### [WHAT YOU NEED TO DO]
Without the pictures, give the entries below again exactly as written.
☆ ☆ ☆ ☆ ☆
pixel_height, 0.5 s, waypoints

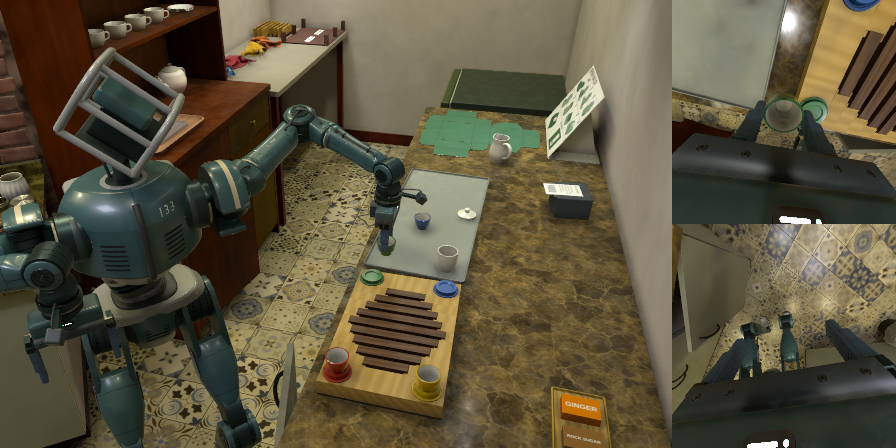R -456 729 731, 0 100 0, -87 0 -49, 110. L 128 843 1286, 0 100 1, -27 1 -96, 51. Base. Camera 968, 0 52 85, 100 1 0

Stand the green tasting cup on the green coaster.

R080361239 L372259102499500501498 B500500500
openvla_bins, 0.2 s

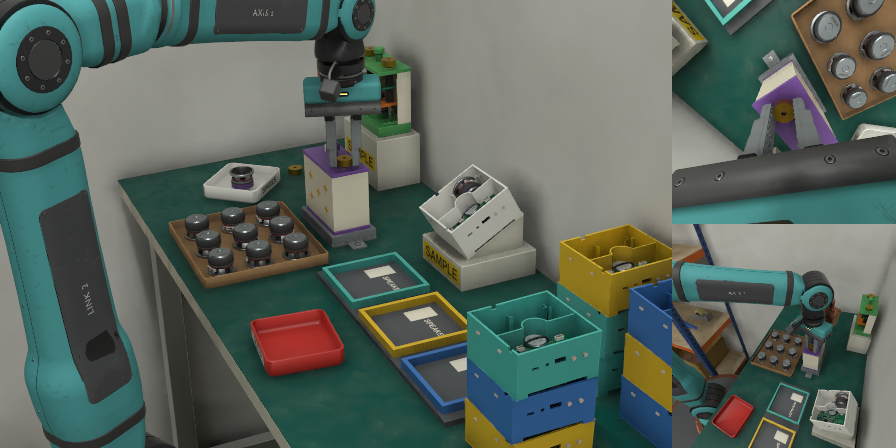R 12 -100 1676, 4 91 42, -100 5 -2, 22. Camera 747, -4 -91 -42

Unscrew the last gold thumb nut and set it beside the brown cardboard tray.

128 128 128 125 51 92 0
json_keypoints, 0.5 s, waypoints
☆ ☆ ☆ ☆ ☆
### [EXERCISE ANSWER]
pixel_height, 0.5 s, waypoints

R -456 729 731, 0 100 0, -87 0 -49, 110. L 128 843 1286, 0 100 1, -27 1 -96, 51. Base. Camera 968, 0 52 85, 100 1 0

Stand the green tasting cup on the green coaster.

R080361239 L372259102499500501498 B500500500
openvla_bins, 0.2 s

R 12 -100 1676, 4 91 42, -100 5 -2, 22. Camera 747, -4 -91 -42

Unscrew the last gold thumb nut and set it beside the brown cardboard tray.

128 128 128 125 51 92 0
json_keypoints, 0.5 s, waypoints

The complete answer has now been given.